Biden’s campaign has denied that a meeting in Washington with an adviser from Ukrainian gas firm Burisma Holdings ever took place, an event referred to in the Post’s initial report. Biden himself has said he had no knowledge of his son’s business dealings and said that other officials never said he did anything corrupt, although a former business partner of Hunter, Tony Bobulinski, came forward and suggested that Joe Biden may be compromised by the Chinese Communist Party.
Senate Homeland Security and Governmental Affairs Chairman Ron Johnson (R-Wis.) speaks in Washington on Sept. 16, 2020. (Manuel Balce Ceneta/AP Photo)
Senate Homeland Security and Governmental Affairs Chairman Ron Johnson (R-Wis.) speaks in Washington on Sept. 16, 2020. Manuel Balce Ceneta/AP Photo

“I think that Joe Biden and the Biden family are compromised.

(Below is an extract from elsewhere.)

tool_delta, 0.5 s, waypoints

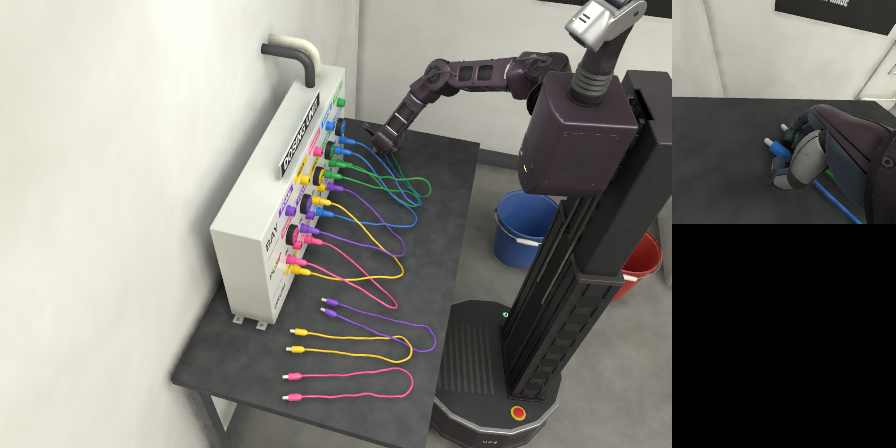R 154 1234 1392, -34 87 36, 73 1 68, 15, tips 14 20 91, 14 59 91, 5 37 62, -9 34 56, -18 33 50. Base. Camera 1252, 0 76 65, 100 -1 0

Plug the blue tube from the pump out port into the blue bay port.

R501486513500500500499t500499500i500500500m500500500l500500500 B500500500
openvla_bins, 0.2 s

Obviously, I’ve referenced I’ve held a Q-clearance—you’re briefed on compromise and who you’re able to talk with and deal and do business with—and I just don’t see, given the history here and the facts, how Joe can’t be influenced in some manner based on the history that they have with CEFC,” Bobulinski said on Oct. 27.

The former vice president hasn’t responded to Bobulinski’s latest claims, although last week his campaign told news outlets that “Joe Biden has never even considered being involved in business with his family, nor in any overseas business whatsoever” and “has never held stock in any such business arrangements nor has any family member or any other person ever held stock for him.”

Bobulinski also refuted Biden’s longstanding claim that he had no knowledge of Hunter Biden’s business overseas, describing two in-person meetings with Joe Biden, which he says were set up solely because Bobulinski was taking on the role of the CEO of SinoHawk LLC, the joint venture between the Bidens and the CCP-linked founder of CEFC China Energy.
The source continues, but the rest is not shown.